Heightened security marked New Year's Eve celebrations in many major cities:

• Sydney, Australia, had a record police presence to deter possible terrorist attacks in the wake of the nightclub bombing in Bali, Indonesia, in October that killed 196 people, 88 of them Australians. Indonesia, meanwhile, deployed 200,000 police in its capital, Jakarta.

• Britain's Scotland Yard put its antiterrorist operatives on high alert and police closed off Trafalgar Square while advising partyers to avoid other central areas of London, Sky News reported.

• And in Malaysia, riot police joined patrol officers at key intersections of Kuala Lumpur, where 10 skydivers were to jump simultaneously from the Petronas Twin Towers, the world's tallest buildings, at midnight.

There can be no argument for a US-led military strike against Iraq before UN weapons inspectors present their findings Jan. 27, UN Secretary-General Kofi Annan told Israel's Army Radio. So far, Annan said, Baghdad is cooperating with Security Council demands. The inspectors visited at least eight sites Dec. 31, including a military base where army officers allegedly are trained in chemical warfare. Meanwhile, the Washington Times reported that US intelligence officials believe Iraq is hiding at least two weapons scientists in Saddam Hussein's presidential palaces. The paper said there are also signs that the military recently moved chemical and biological weapons materials to underground storage sites unknown to inspectors.

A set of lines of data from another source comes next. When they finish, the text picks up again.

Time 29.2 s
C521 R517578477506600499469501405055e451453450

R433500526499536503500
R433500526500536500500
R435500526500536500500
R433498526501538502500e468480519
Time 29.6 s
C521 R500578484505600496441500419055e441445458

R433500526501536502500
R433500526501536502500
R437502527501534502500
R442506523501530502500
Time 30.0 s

Hours after expelling two UN nuclear inspectors, North Korea accused the US of "stepping up preparations for a war" in a commentary in its main newspaper, and Pyongyang's ambassador to Moscow said his country can no longer fulfill its obligations under a nuclear nonproliferation treaty due to US threats. The inspectors had been monitoring a plant capable of producing plutonium for nuclear weapons, and are due to present a report on their findings Jan. 6.

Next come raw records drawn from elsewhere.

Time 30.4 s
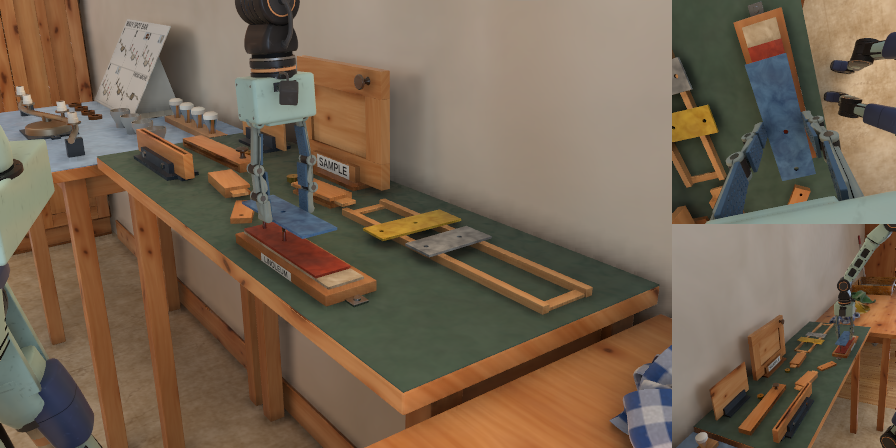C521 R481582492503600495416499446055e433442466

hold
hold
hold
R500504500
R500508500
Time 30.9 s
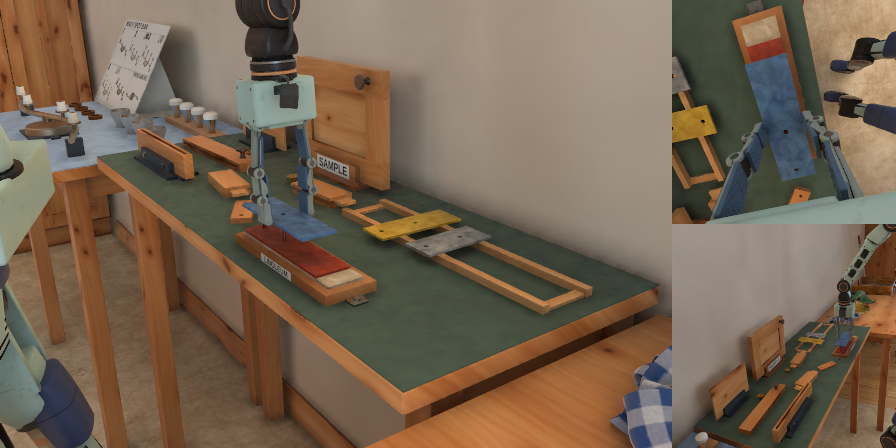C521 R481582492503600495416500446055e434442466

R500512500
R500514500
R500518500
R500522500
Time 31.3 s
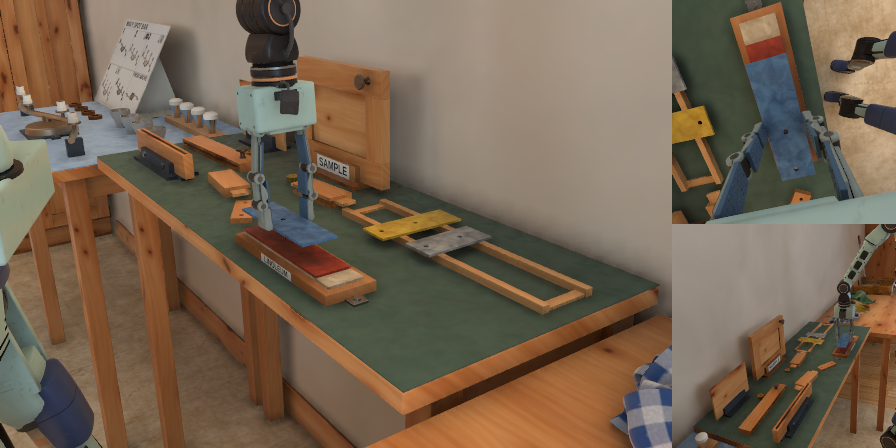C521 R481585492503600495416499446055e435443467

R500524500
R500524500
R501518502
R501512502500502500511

An explosion in the southern Philippines left at least four people dead and 26 others injured, police and military officials said. The blast went off in the town of Tacurong on Mindanao island. It was the latest in a series of bombs in the past two weeks that have killed 30 people and injured dozens more in the region. Authorities blame the Moro Islamic Liberation Front, but the Muslim separatist group has denied responsibility.

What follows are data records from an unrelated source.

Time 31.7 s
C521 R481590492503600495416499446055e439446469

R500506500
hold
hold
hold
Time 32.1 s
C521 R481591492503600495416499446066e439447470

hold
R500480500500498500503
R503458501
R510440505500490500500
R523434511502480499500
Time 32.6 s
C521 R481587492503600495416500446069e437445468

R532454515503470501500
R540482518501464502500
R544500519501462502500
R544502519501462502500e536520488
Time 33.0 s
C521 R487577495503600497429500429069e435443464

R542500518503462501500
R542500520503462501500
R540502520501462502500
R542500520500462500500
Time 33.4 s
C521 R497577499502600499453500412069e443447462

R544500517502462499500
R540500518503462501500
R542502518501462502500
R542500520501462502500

Street protests against Venezuelan President Hugo Chávez could turn "at any given moment to a violent situation," labor leader Carlos Ortega warned Dec. 31, a day after clashes between Chávez supporters and opponents in several cities. The protests and accompanying strike by oil workers have cost the country more than $2 billion in the past month, Venezuela's oil minister said.

A Royal Australian Air Force plane was headed for three South Pacific islands hit by a massive storm. The government of the Solomon Islands, an 80-island chain, requested the flyover. It's been unable to contact the estimated 3,000 residents on Tikopia, Fataka, and Anuta since Cyclone Zoe swept through Sunday packing 200 m.p.h. winds.